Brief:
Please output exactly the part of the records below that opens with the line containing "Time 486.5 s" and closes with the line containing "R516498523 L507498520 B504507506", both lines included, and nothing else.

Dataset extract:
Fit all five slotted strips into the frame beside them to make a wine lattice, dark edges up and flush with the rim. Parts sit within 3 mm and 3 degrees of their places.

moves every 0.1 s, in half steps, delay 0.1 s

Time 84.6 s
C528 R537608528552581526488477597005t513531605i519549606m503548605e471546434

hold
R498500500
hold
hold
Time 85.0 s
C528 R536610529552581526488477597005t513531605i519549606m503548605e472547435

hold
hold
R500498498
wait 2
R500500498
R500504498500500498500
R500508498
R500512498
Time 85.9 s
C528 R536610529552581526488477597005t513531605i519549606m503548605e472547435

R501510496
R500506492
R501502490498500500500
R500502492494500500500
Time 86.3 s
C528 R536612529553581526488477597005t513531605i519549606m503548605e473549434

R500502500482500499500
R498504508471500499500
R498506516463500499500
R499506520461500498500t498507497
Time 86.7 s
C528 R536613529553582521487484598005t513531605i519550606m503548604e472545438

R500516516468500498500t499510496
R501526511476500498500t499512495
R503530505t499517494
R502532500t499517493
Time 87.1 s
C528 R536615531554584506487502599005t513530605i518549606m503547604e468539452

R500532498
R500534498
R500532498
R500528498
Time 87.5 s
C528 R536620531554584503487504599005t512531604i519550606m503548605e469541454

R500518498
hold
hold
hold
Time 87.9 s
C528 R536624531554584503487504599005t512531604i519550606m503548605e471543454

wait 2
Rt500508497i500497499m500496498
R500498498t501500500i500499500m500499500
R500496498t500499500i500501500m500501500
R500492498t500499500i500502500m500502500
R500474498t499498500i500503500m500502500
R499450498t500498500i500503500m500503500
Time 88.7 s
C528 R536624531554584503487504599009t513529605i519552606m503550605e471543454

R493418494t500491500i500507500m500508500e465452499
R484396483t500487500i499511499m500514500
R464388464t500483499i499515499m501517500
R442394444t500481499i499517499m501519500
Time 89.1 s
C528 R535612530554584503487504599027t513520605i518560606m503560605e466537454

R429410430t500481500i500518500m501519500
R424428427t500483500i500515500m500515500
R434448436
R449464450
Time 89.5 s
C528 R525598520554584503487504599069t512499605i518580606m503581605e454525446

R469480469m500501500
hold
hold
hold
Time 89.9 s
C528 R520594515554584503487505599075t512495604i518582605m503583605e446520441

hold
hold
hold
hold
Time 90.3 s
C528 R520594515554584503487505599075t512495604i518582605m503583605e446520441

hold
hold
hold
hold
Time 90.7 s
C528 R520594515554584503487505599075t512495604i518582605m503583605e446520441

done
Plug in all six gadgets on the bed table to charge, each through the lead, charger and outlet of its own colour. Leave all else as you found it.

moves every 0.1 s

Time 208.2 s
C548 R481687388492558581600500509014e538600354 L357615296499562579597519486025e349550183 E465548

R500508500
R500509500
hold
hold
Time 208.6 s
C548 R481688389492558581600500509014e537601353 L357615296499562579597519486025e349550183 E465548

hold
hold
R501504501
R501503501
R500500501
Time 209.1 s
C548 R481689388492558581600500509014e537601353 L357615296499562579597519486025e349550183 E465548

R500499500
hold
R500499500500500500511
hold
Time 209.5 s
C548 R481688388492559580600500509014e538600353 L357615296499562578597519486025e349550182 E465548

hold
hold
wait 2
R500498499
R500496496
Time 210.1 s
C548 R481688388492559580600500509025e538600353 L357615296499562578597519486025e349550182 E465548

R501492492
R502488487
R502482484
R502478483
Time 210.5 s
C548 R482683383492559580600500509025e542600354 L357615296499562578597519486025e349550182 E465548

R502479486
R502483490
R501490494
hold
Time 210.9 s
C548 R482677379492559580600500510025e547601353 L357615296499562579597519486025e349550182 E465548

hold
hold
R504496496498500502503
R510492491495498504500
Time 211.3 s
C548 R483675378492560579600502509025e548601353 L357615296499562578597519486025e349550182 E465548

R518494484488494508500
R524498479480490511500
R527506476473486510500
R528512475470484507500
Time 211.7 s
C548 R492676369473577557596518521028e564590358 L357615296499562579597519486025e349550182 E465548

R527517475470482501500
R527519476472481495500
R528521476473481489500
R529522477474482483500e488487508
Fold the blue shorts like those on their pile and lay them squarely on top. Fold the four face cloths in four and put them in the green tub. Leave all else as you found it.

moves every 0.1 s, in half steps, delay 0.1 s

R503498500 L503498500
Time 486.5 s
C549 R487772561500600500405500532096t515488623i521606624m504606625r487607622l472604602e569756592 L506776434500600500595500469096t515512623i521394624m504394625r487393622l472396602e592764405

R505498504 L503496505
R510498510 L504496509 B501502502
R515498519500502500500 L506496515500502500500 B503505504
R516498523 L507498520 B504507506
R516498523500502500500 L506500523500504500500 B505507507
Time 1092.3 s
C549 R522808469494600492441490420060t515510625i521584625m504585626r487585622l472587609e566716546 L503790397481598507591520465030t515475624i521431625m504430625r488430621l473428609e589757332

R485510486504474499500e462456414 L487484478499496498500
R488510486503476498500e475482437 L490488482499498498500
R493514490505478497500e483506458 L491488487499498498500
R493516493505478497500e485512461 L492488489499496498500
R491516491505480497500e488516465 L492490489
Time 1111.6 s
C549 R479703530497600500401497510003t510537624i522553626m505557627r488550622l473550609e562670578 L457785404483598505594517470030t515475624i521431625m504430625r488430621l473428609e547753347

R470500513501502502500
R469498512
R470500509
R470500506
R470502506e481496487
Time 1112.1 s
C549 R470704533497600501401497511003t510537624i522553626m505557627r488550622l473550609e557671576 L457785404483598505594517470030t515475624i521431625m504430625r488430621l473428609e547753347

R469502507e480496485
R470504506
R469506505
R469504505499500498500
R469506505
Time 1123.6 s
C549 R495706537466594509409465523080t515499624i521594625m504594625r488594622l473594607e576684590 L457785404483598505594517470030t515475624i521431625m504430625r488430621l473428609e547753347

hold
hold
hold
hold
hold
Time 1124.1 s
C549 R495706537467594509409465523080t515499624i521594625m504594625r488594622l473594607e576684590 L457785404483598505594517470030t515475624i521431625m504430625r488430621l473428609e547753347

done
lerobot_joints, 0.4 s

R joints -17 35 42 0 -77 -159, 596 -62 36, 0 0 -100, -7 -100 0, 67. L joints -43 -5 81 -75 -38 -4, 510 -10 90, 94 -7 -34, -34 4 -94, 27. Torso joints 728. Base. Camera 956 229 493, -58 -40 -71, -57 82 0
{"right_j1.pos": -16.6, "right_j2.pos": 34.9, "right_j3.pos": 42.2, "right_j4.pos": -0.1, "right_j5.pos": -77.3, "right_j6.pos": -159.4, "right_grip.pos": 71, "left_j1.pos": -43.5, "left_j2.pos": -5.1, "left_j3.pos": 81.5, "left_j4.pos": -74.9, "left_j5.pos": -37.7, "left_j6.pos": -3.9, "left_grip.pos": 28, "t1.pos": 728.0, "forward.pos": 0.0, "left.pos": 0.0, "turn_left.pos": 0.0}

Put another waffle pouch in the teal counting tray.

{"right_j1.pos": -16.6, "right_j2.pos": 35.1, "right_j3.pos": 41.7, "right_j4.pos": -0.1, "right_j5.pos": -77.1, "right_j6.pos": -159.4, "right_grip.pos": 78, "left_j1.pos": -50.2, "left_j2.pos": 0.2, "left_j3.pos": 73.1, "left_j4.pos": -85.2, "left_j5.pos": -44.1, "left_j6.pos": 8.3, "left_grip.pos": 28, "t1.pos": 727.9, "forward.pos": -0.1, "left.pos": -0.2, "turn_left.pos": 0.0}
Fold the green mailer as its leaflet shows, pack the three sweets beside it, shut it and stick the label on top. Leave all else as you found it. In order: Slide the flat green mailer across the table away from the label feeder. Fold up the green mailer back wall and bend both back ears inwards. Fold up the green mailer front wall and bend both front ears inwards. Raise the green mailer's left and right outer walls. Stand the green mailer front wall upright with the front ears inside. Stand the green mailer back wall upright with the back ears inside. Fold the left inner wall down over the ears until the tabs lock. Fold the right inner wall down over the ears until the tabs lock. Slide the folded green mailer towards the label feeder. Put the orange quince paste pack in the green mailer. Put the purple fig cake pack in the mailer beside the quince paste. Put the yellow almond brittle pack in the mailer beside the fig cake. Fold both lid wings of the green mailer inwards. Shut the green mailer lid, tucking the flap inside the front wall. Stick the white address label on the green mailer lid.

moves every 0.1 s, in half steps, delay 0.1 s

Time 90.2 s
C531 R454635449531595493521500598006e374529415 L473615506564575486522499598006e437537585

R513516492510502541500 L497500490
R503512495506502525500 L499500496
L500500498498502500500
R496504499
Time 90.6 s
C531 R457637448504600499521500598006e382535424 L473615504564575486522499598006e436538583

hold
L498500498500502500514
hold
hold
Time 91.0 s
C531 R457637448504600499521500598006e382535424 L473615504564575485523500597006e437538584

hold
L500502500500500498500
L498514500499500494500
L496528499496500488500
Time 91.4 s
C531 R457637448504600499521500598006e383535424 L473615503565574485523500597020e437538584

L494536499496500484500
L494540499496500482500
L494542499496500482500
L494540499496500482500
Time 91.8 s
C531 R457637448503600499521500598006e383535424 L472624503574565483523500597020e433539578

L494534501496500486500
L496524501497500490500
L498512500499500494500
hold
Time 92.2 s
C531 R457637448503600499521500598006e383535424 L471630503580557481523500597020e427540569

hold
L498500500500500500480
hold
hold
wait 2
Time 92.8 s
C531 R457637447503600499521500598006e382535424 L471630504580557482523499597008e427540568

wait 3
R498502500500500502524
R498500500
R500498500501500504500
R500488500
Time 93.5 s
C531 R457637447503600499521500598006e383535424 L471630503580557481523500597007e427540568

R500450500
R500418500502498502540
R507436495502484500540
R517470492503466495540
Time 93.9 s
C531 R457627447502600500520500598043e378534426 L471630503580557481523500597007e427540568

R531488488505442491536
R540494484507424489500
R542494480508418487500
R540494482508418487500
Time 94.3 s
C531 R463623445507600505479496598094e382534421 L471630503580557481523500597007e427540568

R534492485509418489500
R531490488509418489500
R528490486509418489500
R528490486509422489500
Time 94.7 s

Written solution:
Time 486.5 s
C549 R487772561500600500405500532096t515488623i521606624m504606625r487607622l472604602e569756592 L506776434500600500595500469096t515512623i521394624m504394625r487393622l472396602e592764405

R505498504 L503496505
R510498510 L504496509 B501502502
R515498519500502500500 L506496515500502500500 B503505504
R516498523 L507498520 B504507506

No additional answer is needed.